Анализ стихотворения “Вся суть в одном-единственном завете…” Твардовского А. Т

Среди так называемых “вечных” тем, к которым все они явно в зрелом возрасте тяготели, – тема поэта и поэзии. Ниша вроде бы хорошо освоенная, но только не Твардовским. Долгое время он отвергал самую попытку создания произведений об искусстве (“это почти наверняка мертвое дело”), отдавая безусловное предпочтение “существенной объективной теме”. В 30-40-е годы (за вычетом нескольких строф из “Василия Теркина”) в качестве особой, итоговой, лирической проблема поэтического призвания была для него сомнительна.

Судя по стихам

и особенно по дневникам, А. Твардовский устойчиво завидовал людям, занятым насущной, очевидной работой: пахарям, печникам, рядовым бойцам, – и уж тем более не приходило ему в голову кичиться своей необычной деятельностью.

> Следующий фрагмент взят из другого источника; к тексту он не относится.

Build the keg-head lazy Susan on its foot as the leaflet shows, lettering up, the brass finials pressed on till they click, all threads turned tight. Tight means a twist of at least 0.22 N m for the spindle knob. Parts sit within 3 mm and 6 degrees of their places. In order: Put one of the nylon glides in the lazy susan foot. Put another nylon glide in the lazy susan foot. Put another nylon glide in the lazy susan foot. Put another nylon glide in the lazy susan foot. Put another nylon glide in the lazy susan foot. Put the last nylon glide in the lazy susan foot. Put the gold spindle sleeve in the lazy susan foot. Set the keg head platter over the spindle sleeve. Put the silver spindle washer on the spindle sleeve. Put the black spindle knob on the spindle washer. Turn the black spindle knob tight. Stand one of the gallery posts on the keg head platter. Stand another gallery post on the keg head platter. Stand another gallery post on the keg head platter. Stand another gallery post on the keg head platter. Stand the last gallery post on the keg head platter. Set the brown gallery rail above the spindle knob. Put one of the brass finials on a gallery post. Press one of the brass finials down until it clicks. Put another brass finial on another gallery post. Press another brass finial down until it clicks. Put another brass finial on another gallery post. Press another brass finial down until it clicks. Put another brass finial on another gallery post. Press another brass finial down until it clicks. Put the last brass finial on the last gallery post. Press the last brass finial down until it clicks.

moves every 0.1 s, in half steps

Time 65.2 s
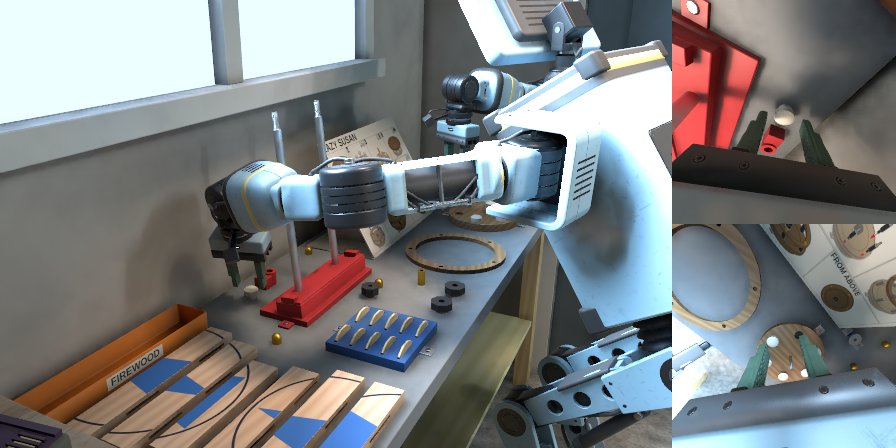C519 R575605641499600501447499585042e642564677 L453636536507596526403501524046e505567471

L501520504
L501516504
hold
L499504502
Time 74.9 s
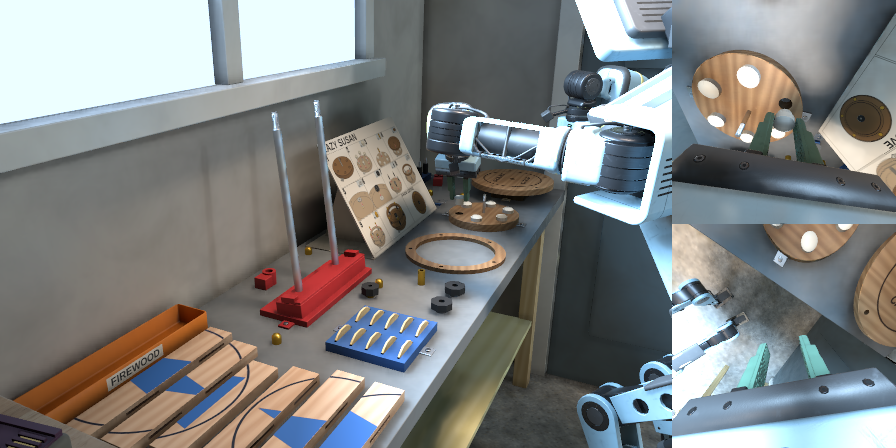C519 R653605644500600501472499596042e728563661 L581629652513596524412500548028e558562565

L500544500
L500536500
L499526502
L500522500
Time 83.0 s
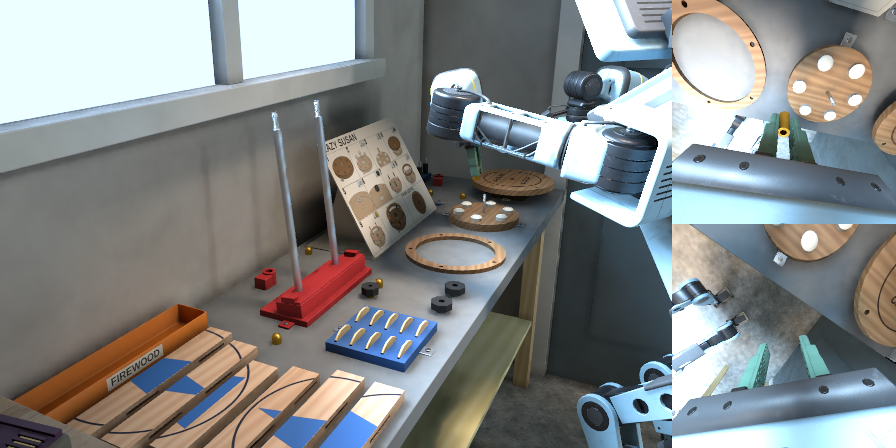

И лишь с середины 1950-х тема поэта и поэзии впервые получает у него законные права (стихотворения “Ни ночи нету мне, ни дня…”, “He много надобно труда…”, “Моим критикам”, “Собратьям по перу” и др.).
В том же ряду и написанная в 1958 году миниатюра “Вся суть в одном-единственном завете…”. Впрочем, тема ее шире, чем чисто литературная. Твардовский отстаивает
право на высказывание, собственную точку зрения не обязательно писателя, но любого человека как личности.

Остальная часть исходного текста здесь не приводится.